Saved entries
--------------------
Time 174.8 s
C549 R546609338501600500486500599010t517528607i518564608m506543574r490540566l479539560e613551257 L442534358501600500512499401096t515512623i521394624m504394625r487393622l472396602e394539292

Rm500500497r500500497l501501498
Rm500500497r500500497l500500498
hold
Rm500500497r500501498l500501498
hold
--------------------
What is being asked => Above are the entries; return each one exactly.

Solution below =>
Time 174.8 s
C549 R546609338501600500486500599010t517528607i518564608m506543574r490540566l479539560e613551257 L442534358501600500512499401096t515512623i521394624m504394625r487393622l472396602e394539292

Rm500500497r500500497l501501498
Rm500500497r500500497l500500498
hold
Rm500500497r500501498l500501498
hold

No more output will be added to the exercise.